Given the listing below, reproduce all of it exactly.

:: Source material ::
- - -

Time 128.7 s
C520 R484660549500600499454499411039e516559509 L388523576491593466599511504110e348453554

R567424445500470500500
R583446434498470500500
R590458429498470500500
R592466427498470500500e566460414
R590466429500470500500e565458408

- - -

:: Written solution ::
Time 128.7 s
C520 R484660549500600499454499411039e516559509 L388523576491593466599511504110e348453554

R567424445500470500500
R583446434498470500500
R590458429498470500500
R592466427498470500500e566460414
R590466429500470500500e565458408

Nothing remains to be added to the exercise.